Delen via


Tenantinstellingen voor ontwikkelaars

Deze instellingen worden geconfigureerd in de sectie tenantinstellingen van de beheerportal. Zie Over tenantinstellingen voor informatie over het verkrijgen en gebruiken van tenantinstellingen.

Als u instellingen voor Power BI-ontwikkelaars wilt beheren, moet u een Fabric-beheerder zijn. Zie De beheerdersrollen van Microsoft Fabric begrijpen voor meer informatie over de rol Fabric-beheerder.

Notitie

De instellingen voor ontwikkelaars in de beheerportal verschillen van en zijn niet gerelateerd aan de instelling voor de ontwikkelaarsmodus voor foutopsporingsvisuals.

Inhoud in apps insluiten

Gebruikers in de organisatie kunnen Power BI-dashboards en -rapporten insluiten in SaaS-toepassingen (Software as a Service). Als u deze instelling uitschakelt, kunnen gebruikers de REST API's niet gebruiken om Power BI-inhoud in hun toepassing in te sluiten.

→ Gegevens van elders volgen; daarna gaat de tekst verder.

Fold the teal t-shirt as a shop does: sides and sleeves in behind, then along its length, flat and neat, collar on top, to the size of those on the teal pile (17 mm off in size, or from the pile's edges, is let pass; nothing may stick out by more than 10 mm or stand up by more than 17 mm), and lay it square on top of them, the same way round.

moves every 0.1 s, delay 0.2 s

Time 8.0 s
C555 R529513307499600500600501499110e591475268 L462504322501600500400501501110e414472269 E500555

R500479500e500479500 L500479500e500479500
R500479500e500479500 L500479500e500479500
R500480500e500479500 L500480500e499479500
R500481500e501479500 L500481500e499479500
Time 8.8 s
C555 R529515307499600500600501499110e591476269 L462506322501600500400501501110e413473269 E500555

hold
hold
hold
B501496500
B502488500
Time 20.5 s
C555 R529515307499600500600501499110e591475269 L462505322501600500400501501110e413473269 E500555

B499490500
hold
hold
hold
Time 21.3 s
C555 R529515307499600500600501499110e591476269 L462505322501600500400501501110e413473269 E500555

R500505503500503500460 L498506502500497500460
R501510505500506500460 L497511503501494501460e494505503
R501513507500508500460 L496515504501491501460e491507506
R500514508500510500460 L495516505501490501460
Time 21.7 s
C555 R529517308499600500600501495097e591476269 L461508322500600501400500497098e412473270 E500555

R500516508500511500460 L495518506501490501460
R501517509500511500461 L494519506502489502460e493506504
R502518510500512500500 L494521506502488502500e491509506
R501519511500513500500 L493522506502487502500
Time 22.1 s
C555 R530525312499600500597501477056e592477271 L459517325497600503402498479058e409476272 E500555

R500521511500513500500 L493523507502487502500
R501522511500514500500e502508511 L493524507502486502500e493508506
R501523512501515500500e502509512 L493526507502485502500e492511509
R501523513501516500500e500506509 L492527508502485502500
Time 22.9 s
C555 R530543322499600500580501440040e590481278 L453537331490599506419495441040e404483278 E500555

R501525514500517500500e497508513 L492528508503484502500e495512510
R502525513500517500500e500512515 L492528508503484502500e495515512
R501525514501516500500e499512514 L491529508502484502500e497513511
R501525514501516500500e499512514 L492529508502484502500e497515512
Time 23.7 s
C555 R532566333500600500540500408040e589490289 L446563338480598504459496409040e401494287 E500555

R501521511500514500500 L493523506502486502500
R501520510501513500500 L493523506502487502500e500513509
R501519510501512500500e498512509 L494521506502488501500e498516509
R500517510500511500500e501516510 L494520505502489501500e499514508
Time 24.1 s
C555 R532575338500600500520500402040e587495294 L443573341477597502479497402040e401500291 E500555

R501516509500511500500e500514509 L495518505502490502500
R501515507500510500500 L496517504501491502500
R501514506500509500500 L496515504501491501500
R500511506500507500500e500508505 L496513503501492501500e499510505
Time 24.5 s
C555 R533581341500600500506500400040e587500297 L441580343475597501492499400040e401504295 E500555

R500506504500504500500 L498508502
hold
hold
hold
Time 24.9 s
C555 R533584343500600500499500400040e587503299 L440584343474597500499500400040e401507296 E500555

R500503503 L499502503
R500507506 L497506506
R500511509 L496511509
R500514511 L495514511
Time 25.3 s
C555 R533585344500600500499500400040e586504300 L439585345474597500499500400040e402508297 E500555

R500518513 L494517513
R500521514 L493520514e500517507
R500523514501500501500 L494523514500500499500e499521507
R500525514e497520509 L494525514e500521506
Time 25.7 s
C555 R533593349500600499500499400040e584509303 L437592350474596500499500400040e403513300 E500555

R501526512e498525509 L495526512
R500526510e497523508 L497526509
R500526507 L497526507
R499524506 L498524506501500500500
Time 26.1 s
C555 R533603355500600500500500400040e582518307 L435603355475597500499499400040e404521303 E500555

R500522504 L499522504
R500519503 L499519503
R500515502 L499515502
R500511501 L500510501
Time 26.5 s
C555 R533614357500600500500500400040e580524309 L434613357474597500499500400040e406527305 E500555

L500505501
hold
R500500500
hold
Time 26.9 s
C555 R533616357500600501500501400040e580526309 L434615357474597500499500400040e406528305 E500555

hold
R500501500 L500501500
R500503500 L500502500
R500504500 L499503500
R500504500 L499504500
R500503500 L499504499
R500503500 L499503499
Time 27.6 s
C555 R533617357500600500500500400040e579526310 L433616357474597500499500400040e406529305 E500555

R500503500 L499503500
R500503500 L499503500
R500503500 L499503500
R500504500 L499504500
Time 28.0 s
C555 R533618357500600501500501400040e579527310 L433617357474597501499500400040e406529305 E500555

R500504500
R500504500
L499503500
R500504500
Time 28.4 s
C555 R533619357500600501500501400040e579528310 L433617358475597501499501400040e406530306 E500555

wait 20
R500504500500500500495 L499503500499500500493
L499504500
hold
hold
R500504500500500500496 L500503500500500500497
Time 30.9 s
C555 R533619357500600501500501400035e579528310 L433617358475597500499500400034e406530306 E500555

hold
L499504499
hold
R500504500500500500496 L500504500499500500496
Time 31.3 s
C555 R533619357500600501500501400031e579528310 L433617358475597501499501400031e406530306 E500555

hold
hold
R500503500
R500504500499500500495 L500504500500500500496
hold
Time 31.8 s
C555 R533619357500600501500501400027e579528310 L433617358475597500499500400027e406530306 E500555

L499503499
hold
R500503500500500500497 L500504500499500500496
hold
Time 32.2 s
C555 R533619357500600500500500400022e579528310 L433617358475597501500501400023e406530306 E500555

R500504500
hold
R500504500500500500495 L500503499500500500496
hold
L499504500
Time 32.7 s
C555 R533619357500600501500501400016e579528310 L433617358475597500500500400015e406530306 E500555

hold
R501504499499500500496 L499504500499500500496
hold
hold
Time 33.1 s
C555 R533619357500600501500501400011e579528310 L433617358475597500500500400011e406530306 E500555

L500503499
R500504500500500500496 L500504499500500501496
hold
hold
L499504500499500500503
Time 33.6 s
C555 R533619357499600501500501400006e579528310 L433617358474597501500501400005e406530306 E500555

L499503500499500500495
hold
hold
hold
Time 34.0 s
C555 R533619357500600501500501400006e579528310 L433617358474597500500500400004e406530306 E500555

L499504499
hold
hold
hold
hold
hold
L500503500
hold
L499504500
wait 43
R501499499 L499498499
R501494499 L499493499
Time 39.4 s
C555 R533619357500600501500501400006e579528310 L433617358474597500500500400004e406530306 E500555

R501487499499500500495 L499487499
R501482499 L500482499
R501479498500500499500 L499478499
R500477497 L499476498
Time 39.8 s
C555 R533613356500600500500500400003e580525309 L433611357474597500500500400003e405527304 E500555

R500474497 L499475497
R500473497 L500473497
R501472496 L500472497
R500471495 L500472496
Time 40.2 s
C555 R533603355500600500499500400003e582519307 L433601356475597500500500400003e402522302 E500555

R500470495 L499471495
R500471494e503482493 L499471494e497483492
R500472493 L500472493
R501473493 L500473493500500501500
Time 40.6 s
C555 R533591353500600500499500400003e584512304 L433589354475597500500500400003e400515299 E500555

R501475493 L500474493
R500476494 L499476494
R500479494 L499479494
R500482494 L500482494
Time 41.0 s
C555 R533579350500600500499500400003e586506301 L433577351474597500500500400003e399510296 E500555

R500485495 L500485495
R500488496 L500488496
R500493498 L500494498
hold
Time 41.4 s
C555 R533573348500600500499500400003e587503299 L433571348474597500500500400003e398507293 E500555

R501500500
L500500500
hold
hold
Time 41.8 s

Zie Wat is ingesloten analyses in Power BI? voor meer informatie.

Meer informatie over de methode Insluiten voor uw klanten om een app te bouwen die gebruikmaakt van niet-interactieve verificatie voor Power BI.

Toestaan dat service-principals gebruikmaken van API's van Power BI

Web-apps die zijn geregistreerd in Microsoft Entra ID gebruiken een toegewezen service-principal voor toegang tot API van Power BI s zonder een aangemelde gebruiker. Als u wilt toestaan dat een app verificatie van de service-principal gebruikt, moet de bijbehorende service-principal worden opgenomen in een toegestane beveiligingsgroep.

U kunt bepalen wie toegang heeft tot service-principals door toegewezen beveiligingsgroepen te maken en deze groepen te gebruiken in instellingen op tenantniveau van Power BI.

Zie Power BI-inhoud insluiten met service-principal en een toepassingsgeheim voor meer informatie.

Service-principals toestaan profielen te maken en te gebruiken

Een app-eigenaar met veel klanten kan service-principalprofielen gebruiken als onderdeel van een multitenancy-oplossing om betere isolatie van klantgegevens mogelijk te maken en strengere beveiligingsgrenzen tussen klanten vast te stellen.

Zie Service-principalprofielen voor multitenancy-apps voor meer informatie.

ResourceKey-verificatie blokkeren

Voor extra beveiliging kunt u het gebruik van verificatie op basis van een resourcesleutel blokkeren. De instelling Verificatie van BlokresourceKey is van toepassing op streaming- en PUSH-gegevenssets. Als deze optie is uitgeschakeld, mogen gebruikers geen gegevens verzenden naar streaming- en PUSH-gegevenssets met behulp van de API met een resourcesleutel.

Deze instelling is van toepassing op de hele organisatie. U kunt deze niet alleen toepassen op een bepaalde beveiligingsgroep.